“Meanwhile, as the weeks slipped by, I grew so well that I felt almost like my former self; and had anything been wanting to complete my cure, it was a visit from a former partner of the firm I had served. He had left them years before to commence business for himself, and had thriven so that his establishment was as large as that from which he had split.

“We had always been on civil terms, but I never thought he had noticed me. Now, however, on finding out that I was disengaged, he came to me with a most brilliant offer—at least it seemed so to me then.

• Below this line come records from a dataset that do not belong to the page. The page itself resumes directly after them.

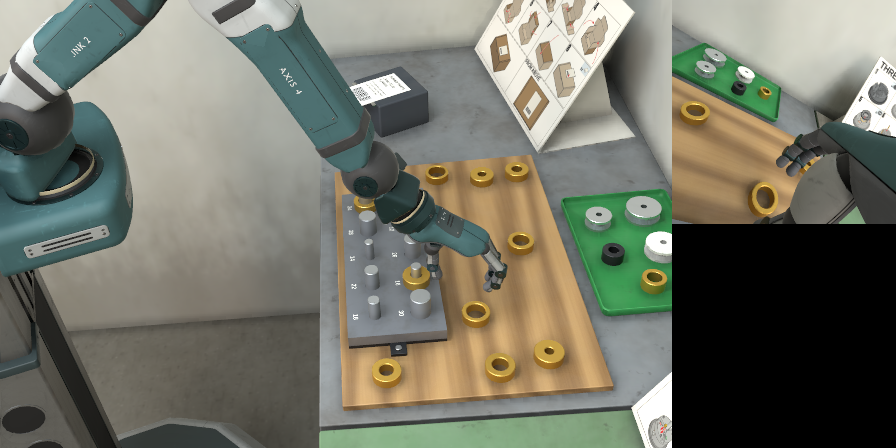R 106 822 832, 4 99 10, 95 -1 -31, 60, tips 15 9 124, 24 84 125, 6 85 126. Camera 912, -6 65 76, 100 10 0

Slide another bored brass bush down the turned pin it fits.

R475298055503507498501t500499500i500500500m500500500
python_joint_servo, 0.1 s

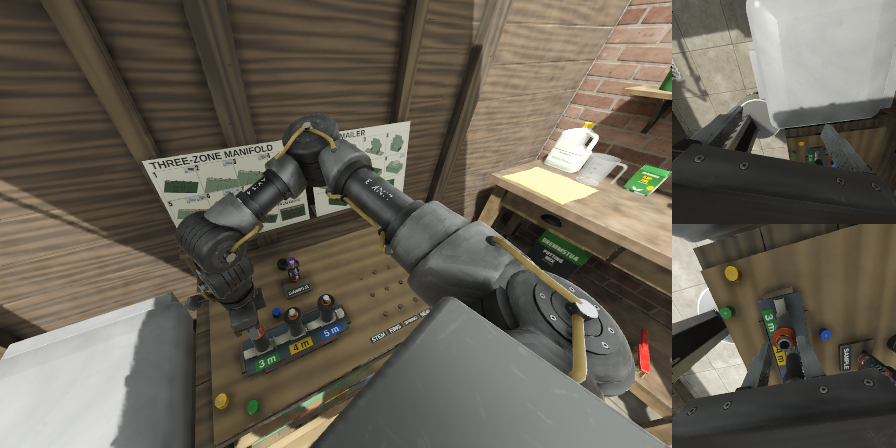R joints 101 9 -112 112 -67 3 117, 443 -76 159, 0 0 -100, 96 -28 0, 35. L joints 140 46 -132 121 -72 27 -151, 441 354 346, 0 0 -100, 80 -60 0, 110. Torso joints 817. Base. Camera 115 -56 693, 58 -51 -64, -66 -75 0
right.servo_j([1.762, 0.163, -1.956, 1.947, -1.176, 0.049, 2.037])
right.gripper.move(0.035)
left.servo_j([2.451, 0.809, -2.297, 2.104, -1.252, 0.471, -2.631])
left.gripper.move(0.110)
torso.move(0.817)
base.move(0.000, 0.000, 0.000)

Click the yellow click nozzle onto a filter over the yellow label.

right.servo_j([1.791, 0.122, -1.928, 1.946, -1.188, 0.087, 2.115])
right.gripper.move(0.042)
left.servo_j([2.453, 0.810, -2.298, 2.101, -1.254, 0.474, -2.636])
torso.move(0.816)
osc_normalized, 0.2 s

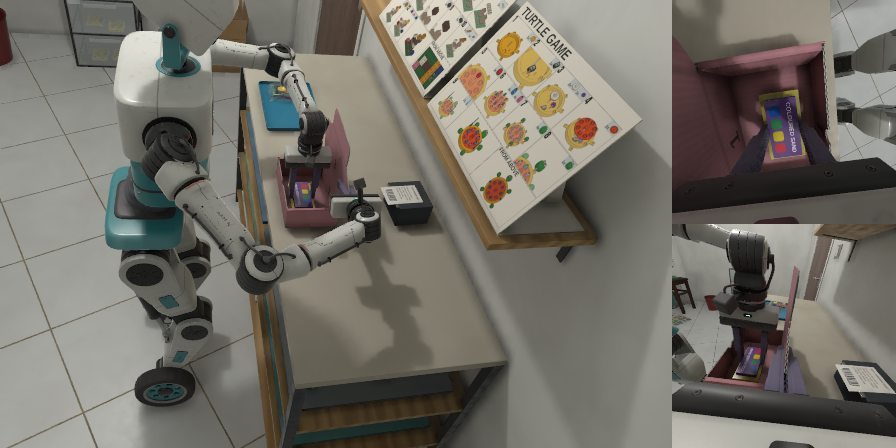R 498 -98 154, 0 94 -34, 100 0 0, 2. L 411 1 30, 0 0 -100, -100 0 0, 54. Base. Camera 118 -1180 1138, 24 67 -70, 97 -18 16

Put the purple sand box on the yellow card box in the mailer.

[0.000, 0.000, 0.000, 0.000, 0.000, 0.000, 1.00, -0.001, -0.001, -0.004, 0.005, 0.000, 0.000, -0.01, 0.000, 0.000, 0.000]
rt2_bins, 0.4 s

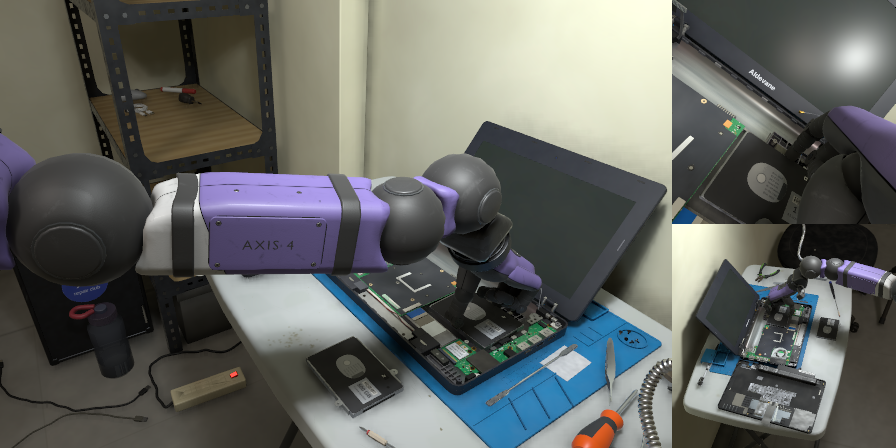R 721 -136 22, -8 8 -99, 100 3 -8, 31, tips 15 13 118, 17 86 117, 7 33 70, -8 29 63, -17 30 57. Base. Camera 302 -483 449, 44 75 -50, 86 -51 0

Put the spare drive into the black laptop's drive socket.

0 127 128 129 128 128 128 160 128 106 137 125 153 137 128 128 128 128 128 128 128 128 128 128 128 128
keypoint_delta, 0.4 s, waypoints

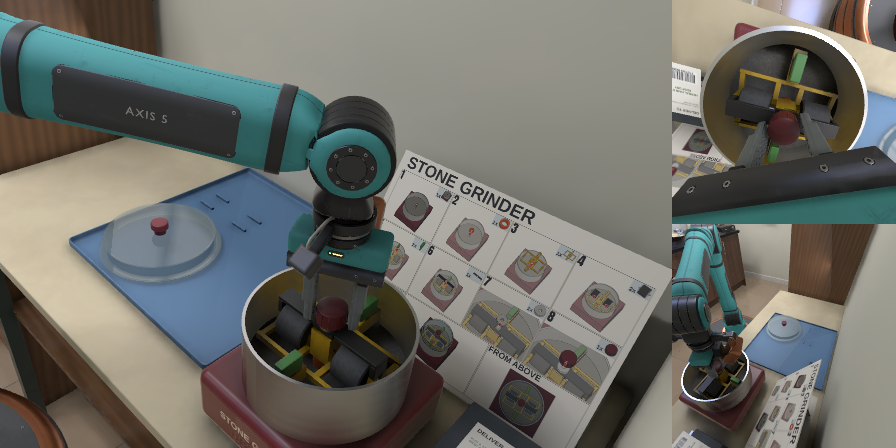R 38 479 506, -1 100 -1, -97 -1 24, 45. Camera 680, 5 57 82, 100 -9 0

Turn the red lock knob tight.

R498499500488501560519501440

“‘I always longed to have your clear head to depend on,’ he said, ‘but, of course, honour forbade any negotiations while you were with the old firm. Now you are free, I shall be very glad if you will join me.’

“‘I’m afraid my clear head has gone for ever,’ I said sadly.

“‘Pooh, nonsense, man!’ he said, laughing. ‘You’ve had a nasty attack, but that’s all gone, and you’ll be your own man in another week. Come, say the word, you’ll join me, and I won’t make promises, but come to me and let me feel that I’ve always somebody at the house that I can trust and depend on while I’m away, and perhaps some day we’ll talk about a junior partnership.’

“I could not thank him, but I gave him my hand, and he left me, evidently congratulating himself on having done a good stroke of business; while I—I felt as if I could never atone for my repinings under affliction.

“But my great trouble was to come.

“We were sitting at breakfast the next morning, talking about how it would be quite unnecessary now to give up the house, when a letter came.

“It was a strange hand, from London, and somehow with a sense of impending evil I began slowly turning it over, and telling my wife that it had been down to the old house, and re-directed here, so that it was over a day old.

“At last I opened it, read it, and it dropped from my hands.